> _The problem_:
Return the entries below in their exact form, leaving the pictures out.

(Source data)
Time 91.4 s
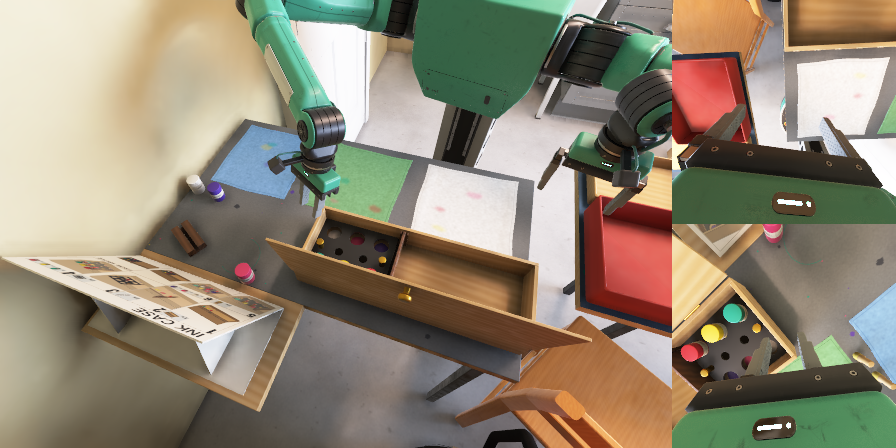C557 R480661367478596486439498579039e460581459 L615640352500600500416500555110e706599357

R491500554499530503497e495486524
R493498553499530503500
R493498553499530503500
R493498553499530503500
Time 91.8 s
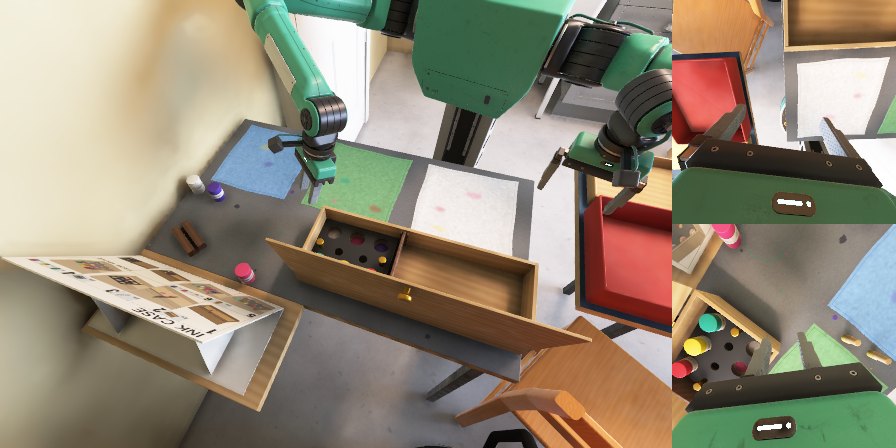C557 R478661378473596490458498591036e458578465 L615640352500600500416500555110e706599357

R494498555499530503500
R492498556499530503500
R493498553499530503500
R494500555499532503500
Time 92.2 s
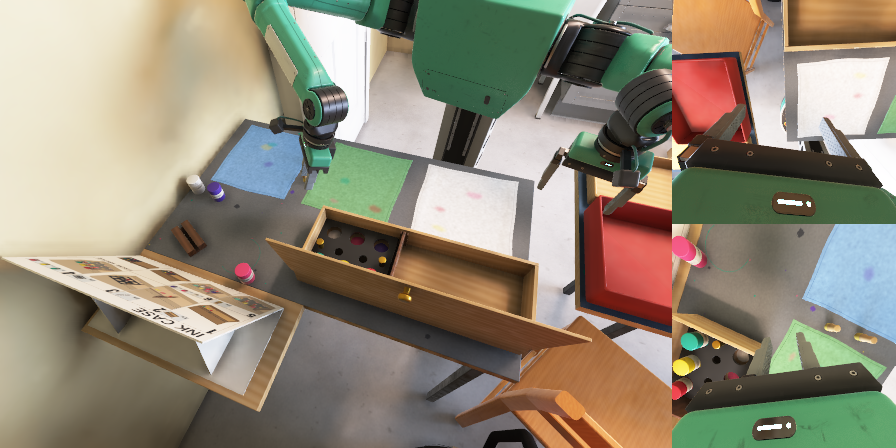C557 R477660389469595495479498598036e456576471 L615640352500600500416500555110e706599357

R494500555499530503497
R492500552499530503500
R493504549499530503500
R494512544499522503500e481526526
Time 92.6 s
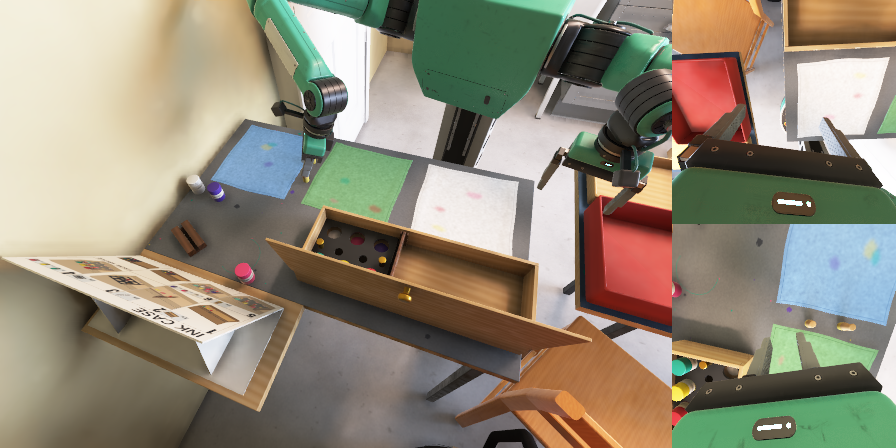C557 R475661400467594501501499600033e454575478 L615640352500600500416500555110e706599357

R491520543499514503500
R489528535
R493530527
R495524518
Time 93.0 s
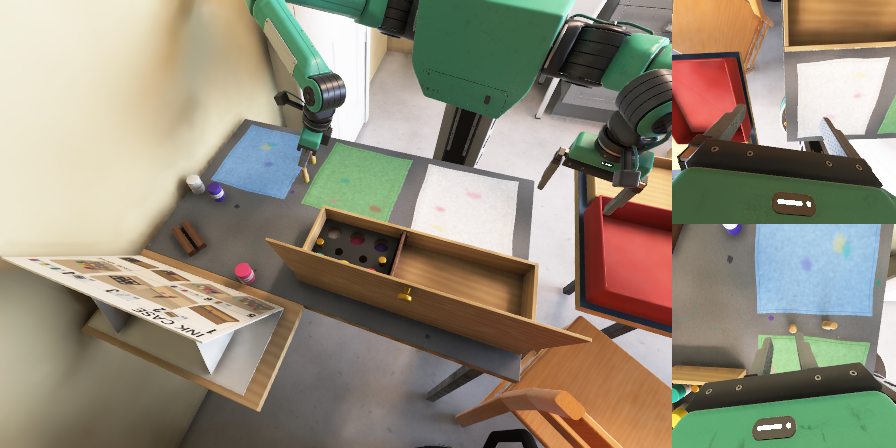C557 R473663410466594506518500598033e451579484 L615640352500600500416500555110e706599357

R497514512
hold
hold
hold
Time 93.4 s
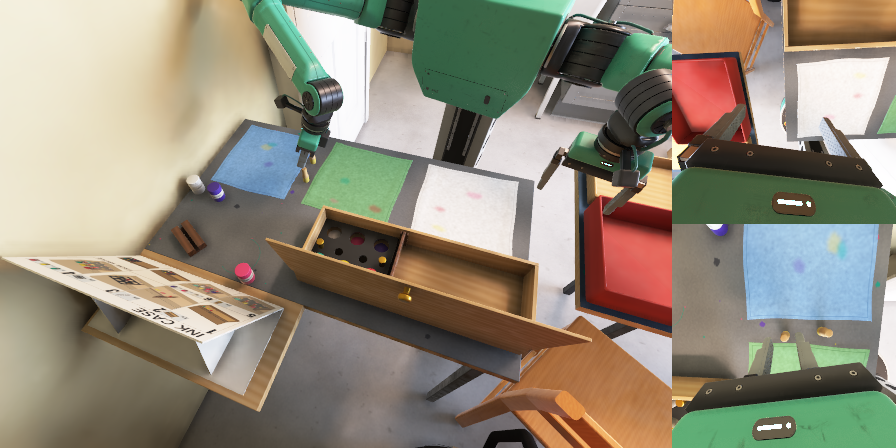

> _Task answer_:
Time 91.4 s
C557 R480661367478596486439498579039e460581459 L615640352500600500416500555110e706599357

R491500554499530503497e495486524
R493498553499530503500
R493498553499530503500
R493498553499530503500
Time 91.8 s
C557 R478661378473596490458498591036e458578465 L615640352500600500416500555110e706599357

R494498555499530503500
R492498556499530503500
R493498553499530503500
R494500555499532503500
Time 92.2 s
C557 R477660389469595495479498598036e456576471 L615640352500600500416500555110e706599357

R494500555499530503497
R492500552499530503500
R493504549499530503500
R494512544499522503500e481526526
Time 92.6 s
C557 R475661400467594501501499600033e454575478 L615640352500600500416500555110e706599357

R491520543499514503500
R489528535
R493530527
R495524518
Time 93.0 s
C557 R473663410466594506518500598033e451579484 L615640352500600500416500555110e706599357

R497514512
hold
hold
hold
Time 93.4 s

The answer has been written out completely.